When using the "raw TLX", individual subscales may be dropped if less relevant to the task.

==Administration==

The Official NASA-TLX can be administered using a paper and pencil version, or using the Official NASA TLX for Apple iOS App. There are also numerous unofficial computerized implementations of the NASA TLX. These unofficial versions may collect Personally Identifiable Information (PII), which is a violation of NASA Human Subject Research Guidelines for the Collection of PII as set down by the NASA Independent Review Board (IRB).

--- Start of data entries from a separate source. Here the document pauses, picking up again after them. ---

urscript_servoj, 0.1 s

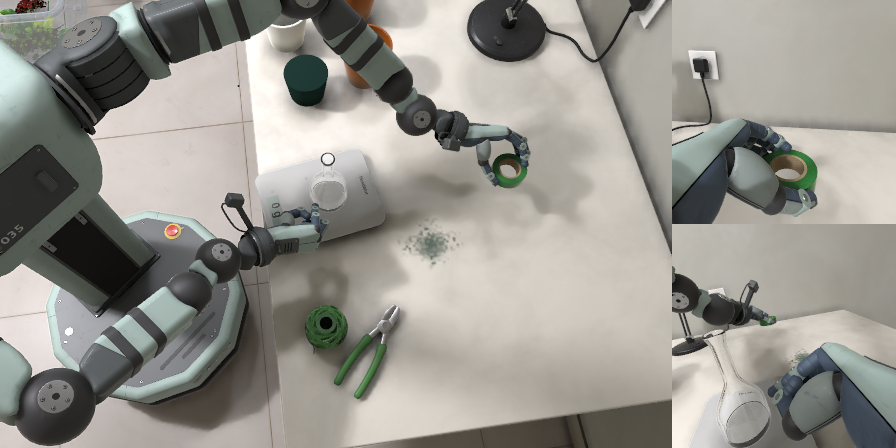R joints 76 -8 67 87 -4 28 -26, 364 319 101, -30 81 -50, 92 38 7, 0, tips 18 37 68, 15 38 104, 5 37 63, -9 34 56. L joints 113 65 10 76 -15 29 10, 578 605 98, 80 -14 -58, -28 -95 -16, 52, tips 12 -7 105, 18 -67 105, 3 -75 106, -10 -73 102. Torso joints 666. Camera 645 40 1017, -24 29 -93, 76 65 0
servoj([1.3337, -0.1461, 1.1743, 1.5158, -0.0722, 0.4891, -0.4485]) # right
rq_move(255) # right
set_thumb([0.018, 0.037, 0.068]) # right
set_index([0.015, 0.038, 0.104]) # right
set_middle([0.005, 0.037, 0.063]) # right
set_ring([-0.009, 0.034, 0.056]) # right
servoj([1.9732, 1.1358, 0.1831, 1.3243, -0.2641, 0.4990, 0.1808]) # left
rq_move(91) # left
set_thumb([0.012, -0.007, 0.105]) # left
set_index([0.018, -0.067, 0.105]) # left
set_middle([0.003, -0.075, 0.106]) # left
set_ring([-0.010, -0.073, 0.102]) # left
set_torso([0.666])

If a participant is required to answer the TLX questions multiple times, they only need to answer the 15 pairwise comparisons once per task type. If a participant's workload needs to be measured for intrinsically different tasks, then revisiting the pairwise comparisons may be required. In every case, the subject should answer all 6 subjective rating subscales. It is these successive ratings that are then scored using the original pairwise questions as weighting factors, that leads to an understanding of the overall workload change.

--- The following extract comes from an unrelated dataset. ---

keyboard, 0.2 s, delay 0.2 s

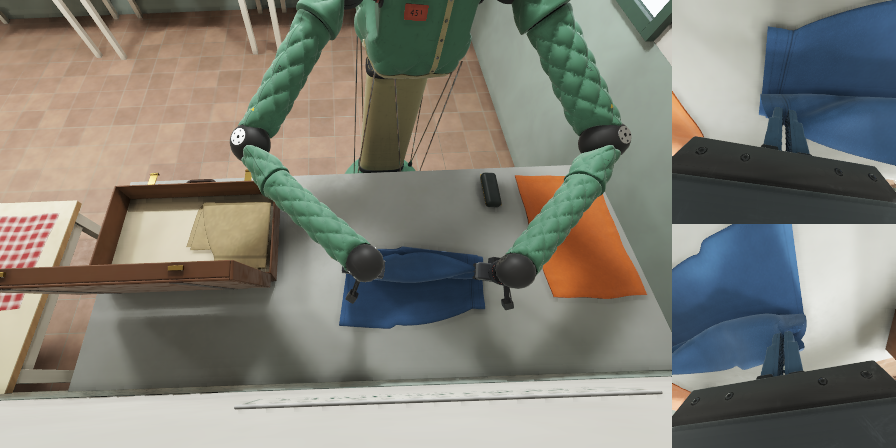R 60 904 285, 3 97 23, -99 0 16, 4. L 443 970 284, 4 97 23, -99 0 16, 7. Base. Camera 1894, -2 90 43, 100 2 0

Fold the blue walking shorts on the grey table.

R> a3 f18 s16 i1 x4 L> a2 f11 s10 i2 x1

While there are multiple ways to administer the NASA-TLX, some may change the results of the test. One study showed that a paper-and-pencil version led to less cognitive workload than processing the information on a computer screen. However, other studies found that computer screen versions, as well as on wearables, can nonetheless stably capture relative changes in workload. To overcome the delay in administrating the test, the Official NASA TLX Apple iOS App can be used to capture both the pairwise question answers and a subjects subjective subscale input, as well as calculating the final weighted and unweighted results. A feature found in the Official NASA TLX App is a new computer interface response rating scale, termed a Subjective Analogue Equivalent Rating (SAER) scale, that provides the closest possible user experience to that found in the paper and pencil version of NASA TLX. No other computerized version of the NASA TLX has successfully implemented this critical element for properly capturing a user subjective input. This can be seen in many unofficial computerized (both web and software application) versions that use an anchored or locking scale. This defeats the subjective purpose of the original paper and pencil implementation of the NASA TLX.